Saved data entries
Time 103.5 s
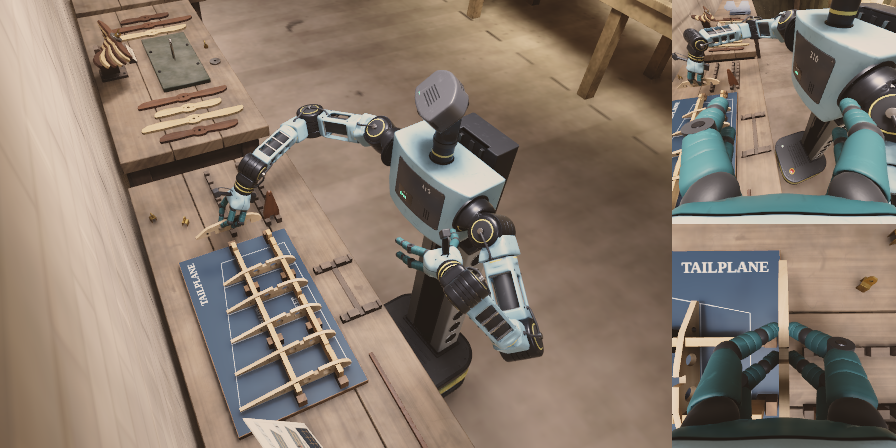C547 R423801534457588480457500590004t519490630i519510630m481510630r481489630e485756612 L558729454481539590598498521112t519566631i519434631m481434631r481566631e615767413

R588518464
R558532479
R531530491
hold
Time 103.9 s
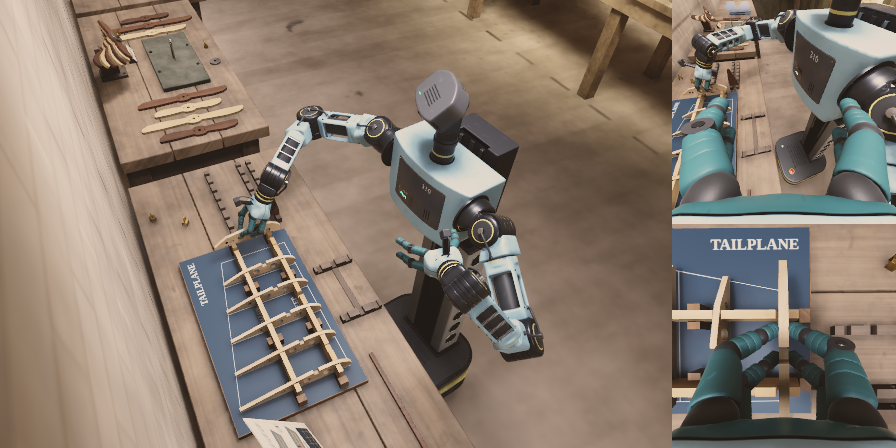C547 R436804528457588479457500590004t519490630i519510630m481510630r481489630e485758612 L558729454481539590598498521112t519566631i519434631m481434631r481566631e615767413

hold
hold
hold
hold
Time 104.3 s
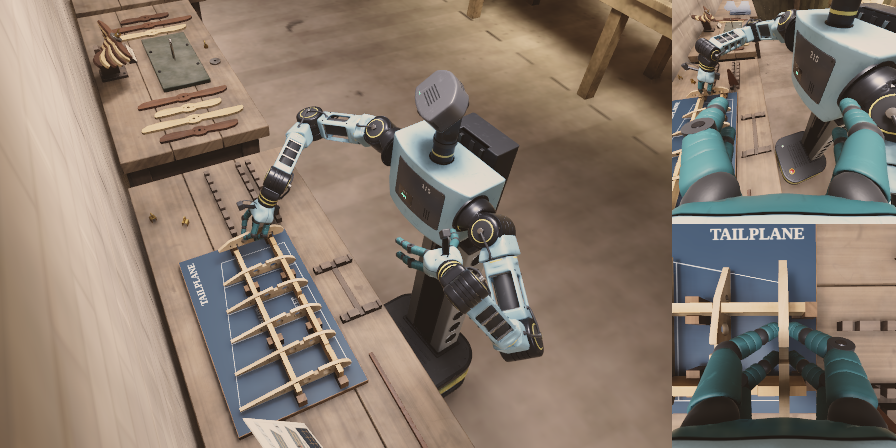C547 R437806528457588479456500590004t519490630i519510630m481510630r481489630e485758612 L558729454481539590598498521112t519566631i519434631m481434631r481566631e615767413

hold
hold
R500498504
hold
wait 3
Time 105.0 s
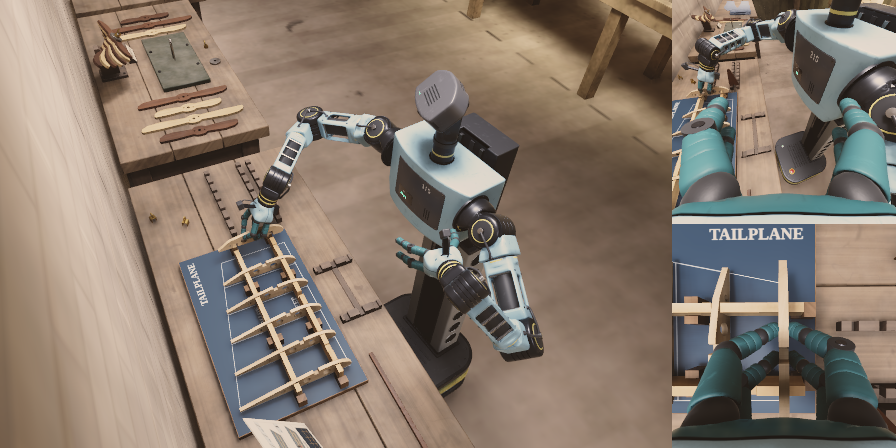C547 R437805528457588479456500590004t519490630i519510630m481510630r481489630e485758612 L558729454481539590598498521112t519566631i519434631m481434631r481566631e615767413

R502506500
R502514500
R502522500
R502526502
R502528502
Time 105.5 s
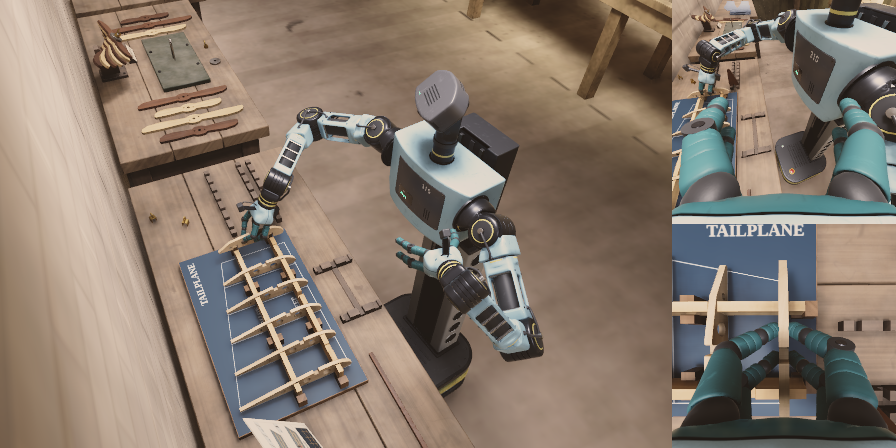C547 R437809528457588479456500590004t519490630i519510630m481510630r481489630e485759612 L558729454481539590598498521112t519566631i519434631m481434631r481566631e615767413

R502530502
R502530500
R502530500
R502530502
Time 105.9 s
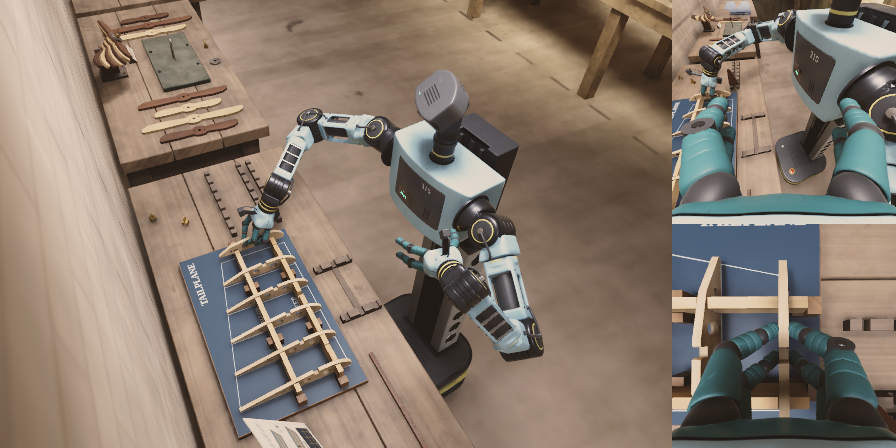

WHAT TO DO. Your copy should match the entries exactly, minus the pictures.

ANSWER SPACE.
Time 103.5 s
C547 R423801534457588480457500590004t519490630i519510630m481510630r481489630e485756612 L558729454481539590598498521112t519566631i519434631m481434631r481566631e615767413

R588518464
R558532479
R531530491
hold
Time 103.9 s
C547 R436804528457588479457500590004t519490630i519510630m481510630r481489630e485758612 L558729454481539590598498521112t519566631i519434631m481434631r481566631e615767413

hold
hold
hold
hold
Time 104.3 s
C547 R437806528457588479456500590004t519490630i519510630m481510630r481489630e485758612 L558729454481539590598498521112t519566631i519434631m481434631r481566631e615767413

hold
hold
R500498504
hold
wait 3
Time 105.0 s
C547 R437805528457588479456500590004t519490630i519510630m481510630r481489630e485758612 L558729454481539590598498521112t519566631i519434631m481434631r481566631e615767413

R502506500
R502514500
R502522500
R502526502
R502528502
Time 105.5 s
C547 R437809528457588479456500590004t519490630i519510630m481510630r481489630e485759612 L558729454481539590598498521112t519566631i519434631m481434631r481566631e615767413

R502530502
R502530500
R502530500
R502530502
Time 105.9 s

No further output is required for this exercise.